In this North African capital, the 'new world order' is seen as the 'new world dictatorship'

SPRING winds hold the promise of magnificent days in Algiers. When they blow, they carry away the haze and stench of urban pollution, leaving behind a sight to see on the mountainsides: the uniform whiteness of the medina and the younger colonial French quarters, speckled in the wealthier reaches with the greens of pine, cedar, and eucalyptus, all tumbling into the azure blue the Mediterranean was meant to be. Such days have been a frequent blessing to the Algerian capital lately, but one cannot help noticing that they have not been enough to put smiles on the faces of people who fill the streets.

Prices are sky-high, "overcrowded" is insufficient to describe average living conditions, jobs are scarce. People are frustrated by their perception that a country with the natural wealth of Algeria cannot manage to live as contentedly as such poorer neighbors as Tunisia and Morocco. June legislative elections offer hope, but also give rise to worries over a possible Islamic fundamentalist victory, or Army intervention in the event of post-election chaos.

All that is enough to keep the hop from people's step. But now there is a new element in the national pessimism: the new world order as proposed by President Bush. Mostly it has the country's intellectuals and top officials worried, although even chatty cabbies and circumspect students bring it up.

To Algerians, Mr. Bush's "new world order" is simply a euphemism for "new world dictatorship:" in some cases benevolent, in other cases not, but dangerous because inevitably working in the interest of the world's remaining superpower. In a country where the United States-led war against Iraq was vehemently opposed, the new world order is considered a threat to developing nations that do not wish to abide meekly by American interests.

"We have many questions about this new world order," says a senior official here. "We see that when there is no one in a position to contradict the only superpower, it leads to dangerous situations." In this case, "dangerous situation" means the Gulf war. "Unfortunately," the official continues, "this 'new order' got under way with the destruction of two Arab countries."

Algerian Foreign Minister Sid Ahmed Ghozali has made his country something of a spokesman for this point of view. He tells Arab and developing-nation leaders, the European press, and recently a group of European Parliament leaders gathered in Brussels, that the world's new "monopolarity" is in fact much more dangerous than the bipolarity of the cold-war period.

Yet Mr.
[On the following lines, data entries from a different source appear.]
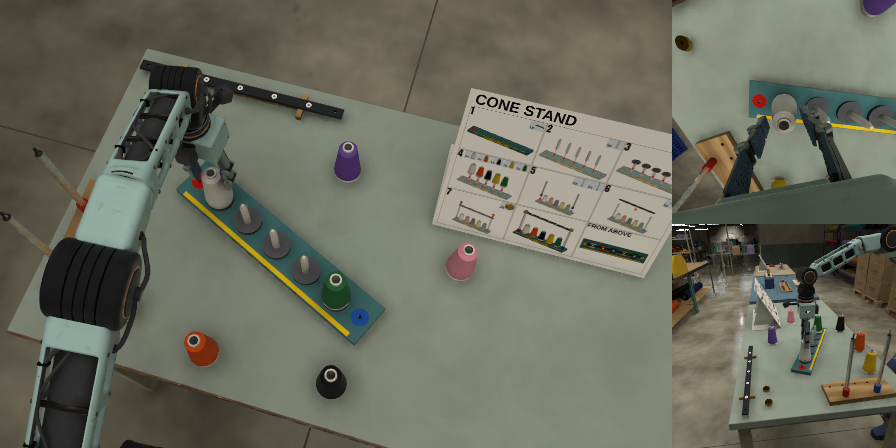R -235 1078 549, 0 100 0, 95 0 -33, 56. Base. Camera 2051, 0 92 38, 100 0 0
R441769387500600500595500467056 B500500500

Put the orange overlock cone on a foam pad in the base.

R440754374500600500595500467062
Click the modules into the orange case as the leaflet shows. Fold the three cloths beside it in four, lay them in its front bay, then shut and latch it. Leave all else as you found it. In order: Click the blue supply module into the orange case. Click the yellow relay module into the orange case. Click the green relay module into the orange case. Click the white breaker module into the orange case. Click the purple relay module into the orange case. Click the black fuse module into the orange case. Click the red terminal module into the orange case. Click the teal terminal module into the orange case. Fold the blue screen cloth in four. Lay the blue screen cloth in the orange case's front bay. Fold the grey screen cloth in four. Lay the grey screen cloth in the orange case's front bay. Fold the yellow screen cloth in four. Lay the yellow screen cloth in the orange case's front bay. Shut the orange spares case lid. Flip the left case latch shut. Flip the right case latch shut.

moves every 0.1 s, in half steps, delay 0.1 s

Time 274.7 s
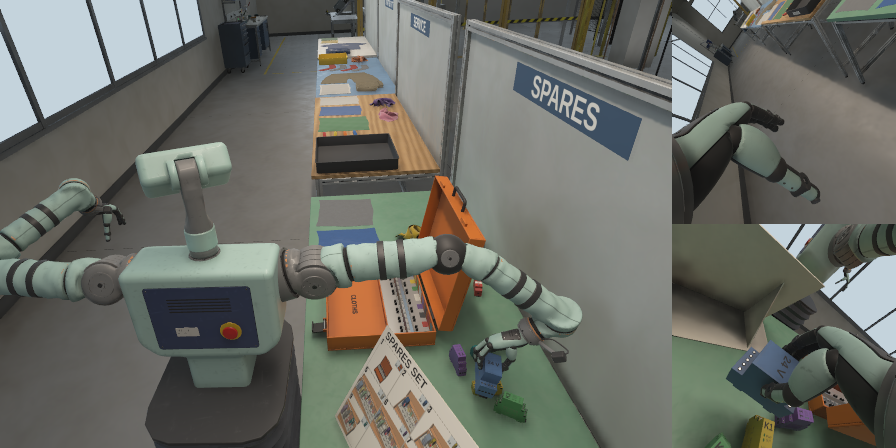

Ghozali, whose country became a spokesman for the nonaligned movement in the 1970s, says Algeria's position is not nostalgia for the superpower standoff of the past.

"We don't regret or recommend a return to the past situation," says a senior official in the Foreign Ministry. "We do believe it is essential in international relations to have a counterweight."

That is why Ghozali has traveled to Europe, encouraging European Community leaders to hasten the development of a politically integrated Europe that can stand up to the US. It may also help explain why Algeria has snubbed French overtures since the Gulf war's end: Algerians deride France as a once-independent nation that obediently followed the US into battle.

"We think the US can play a positive role in this new order, if it is based on America's history of democracy and its values of human rights and the respect of law," the Foreign Ministry official says. "But we say an international order dominated by one power is dangerous, a threat to those who are weaker."

On the eve of Algeria's first pluralistic national elections since its 1962 independence, he adds, "It's like a country with no opposition. That is a situation we know something about."